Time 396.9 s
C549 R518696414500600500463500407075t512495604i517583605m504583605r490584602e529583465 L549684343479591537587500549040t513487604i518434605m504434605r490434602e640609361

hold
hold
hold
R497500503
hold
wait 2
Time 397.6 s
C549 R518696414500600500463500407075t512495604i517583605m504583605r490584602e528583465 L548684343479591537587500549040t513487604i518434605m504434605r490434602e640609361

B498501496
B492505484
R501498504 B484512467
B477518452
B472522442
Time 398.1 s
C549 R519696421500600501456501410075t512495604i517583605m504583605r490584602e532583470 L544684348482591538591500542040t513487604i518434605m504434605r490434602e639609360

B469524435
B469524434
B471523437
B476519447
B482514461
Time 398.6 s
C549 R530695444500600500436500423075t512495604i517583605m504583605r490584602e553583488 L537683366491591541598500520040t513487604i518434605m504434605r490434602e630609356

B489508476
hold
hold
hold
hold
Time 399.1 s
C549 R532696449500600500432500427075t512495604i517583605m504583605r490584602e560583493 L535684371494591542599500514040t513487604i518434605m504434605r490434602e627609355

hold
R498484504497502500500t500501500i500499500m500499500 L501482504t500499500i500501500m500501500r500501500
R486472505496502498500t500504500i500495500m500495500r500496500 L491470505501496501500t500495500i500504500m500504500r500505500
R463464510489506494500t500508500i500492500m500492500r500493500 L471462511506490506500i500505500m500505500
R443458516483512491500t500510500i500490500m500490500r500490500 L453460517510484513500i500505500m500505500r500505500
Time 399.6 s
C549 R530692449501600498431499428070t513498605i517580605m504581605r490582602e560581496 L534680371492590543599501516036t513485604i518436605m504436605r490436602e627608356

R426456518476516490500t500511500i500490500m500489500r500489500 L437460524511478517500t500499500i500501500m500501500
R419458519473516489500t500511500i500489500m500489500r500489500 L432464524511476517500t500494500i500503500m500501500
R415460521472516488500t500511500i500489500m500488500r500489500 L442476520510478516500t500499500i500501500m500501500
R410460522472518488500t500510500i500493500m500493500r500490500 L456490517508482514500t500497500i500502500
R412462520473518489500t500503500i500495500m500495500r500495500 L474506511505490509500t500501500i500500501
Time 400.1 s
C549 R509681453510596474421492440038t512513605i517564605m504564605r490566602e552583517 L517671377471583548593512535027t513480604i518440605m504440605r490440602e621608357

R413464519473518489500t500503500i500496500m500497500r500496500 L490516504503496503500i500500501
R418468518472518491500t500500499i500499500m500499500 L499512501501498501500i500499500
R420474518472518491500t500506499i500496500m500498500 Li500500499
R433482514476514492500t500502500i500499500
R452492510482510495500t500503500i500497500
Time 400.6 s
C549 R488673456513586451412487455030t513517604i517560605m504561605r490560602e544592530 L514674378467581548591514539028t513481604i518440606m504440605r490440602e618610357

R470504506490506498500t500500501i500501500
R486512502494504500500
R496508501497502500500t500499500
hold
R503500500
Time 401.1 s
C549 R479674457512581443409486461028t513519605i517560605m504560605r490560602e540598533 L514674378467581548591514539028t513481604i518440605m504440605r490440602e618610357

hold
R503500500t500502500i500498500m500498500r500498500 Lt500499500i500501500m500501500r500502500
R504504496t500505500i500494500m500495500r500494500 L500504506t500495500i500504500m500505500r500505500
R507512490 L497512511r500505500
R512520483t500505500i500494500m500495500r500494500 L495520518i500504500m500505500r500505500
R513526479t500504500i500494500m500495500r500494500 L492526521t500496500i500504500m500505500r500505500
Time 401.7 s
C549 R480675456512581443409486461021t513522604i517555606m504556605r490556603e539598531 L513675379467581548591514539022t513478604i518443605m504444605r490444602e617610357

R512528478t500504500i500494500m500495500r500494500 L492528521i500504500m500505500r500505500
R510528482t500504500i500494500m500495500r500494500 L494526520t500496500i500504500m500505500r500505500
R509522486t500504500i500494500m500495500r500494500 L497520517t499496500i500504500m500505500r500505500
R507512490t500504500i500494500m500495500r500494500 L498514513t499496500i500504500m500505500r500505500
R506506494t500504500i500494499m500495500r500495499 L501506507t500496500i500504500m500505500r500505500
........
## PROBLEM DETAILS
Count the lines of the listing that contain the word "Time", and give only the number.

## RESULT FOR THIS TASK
10